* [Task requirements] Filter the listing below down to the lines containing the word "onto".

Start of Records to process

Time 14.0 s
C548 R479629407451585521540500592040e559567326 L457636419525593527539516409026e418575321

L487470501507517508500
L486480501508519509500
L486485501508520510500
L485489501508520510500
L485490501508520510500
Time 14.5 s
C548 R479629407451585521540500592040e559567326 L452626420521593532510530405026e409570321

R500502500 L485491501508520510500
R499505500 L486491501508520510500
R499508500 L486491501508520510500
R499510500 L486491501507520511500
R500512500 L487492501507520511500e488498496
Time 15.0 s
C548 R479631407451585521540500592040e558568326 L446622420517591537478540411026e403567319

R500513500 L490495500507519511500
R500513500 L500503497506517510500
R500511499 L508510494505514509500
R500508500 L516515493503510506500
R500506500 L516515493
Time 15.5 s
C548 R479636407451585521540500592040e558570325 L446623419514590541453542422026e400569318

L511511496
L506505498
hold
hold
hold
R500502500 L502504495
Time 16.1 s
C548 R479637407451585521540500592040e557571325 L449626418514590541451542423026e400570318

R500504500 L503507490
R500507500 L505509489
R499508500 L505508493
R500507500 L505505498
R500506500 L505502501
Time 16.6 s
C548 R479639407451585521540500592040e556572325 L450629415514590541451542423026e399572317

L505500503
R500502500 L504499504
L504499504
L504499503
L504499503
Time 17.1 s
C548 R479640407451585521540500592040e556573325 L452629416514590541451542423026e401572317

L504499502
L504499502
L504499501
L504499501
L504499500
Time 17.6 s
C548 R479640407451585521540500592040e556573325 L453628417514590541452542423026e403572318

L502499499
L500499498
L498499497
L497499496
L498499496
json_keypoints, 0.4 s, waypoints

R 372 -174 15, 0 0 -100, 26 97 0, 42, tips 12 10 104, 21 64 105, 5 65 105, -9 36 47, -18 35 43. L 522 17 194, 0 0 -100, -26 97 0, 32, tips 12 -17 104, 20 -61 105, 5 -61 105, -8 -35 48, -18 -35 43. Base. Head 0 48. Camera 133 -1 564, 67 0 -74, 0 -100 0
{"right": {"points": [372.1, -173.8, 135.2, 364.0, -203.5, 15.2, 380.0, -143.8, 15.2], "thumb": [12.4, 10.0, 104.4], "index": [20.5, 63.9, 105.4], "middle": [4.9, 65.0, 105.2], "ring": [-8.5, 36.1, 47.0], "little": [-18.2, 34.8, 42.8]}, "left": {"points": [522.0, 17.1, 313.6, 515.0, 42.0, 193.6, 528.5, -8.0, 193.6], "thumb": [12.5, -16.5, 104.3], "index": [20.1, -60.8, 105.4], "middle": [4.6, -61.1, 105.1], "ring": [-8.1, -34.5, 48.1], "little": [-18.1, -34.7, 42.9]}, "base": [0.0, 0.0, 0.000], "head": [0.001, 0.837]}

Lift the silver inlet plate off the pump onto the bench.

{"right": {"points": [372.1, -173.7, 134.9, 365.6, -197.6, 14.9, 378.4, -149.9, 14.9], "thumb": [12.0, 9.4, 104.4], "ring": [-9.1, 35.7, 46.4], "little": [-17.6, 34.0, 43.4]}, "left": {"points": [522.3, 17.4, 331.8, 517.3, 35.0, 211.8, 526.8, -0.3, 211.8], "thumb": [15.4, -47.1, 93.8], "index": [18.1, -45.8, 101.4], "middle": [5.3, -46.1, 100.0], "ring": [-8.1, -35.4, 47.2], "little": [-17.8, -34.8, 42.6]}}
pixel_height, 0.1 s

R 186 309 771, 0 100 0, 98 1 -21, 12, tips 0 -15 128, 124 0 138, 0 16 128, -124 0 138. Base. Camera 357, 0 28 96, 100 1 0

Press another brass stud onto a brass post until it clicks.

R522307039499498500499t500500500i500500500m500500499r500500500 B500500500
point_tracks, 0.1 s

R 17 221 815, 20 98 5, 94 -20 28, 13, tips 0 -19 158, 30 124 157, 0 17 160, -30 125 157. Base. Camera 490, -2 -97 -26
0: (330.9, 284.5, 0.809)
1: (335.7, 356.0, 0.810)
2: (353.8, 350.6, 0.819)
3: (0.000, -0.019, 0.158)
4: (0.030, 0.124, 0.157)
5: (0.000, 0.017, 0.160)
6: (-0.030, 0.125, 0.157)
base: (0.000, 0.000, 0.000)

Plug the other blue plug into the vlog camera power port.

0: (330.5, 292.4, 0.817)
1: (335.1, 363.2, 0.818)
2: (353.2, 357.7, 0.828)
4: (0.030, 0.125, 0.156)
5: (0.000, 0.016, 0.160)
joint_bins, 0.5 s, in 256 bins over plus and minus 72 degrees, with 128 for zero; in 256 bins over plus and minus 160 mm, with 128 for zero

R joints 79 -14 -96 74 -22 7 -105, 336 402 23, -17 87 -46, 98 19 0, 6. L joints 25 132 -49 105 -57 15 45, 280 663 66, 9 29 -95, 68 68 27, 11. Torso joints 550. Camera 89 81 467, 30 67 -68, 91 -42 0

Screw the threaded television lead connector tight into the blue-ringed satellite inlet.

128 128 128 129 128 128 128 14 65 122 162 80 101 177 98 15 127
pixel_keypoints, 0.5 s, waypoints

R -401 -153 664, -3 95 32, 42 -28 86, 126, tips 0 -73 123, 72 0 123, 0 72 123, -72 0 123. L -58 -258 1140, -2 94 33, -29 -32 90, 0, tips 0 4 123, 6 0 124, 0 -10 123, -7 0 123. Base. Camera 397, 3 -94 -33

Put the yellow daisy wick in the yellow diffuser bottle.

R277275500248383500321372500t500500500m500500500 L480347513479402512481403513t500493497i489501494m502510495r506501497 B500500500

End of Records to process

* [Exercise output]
Lift the silver inlet plate off the pump onto the bench.
Press another brass stud onto a brass post until it clicks.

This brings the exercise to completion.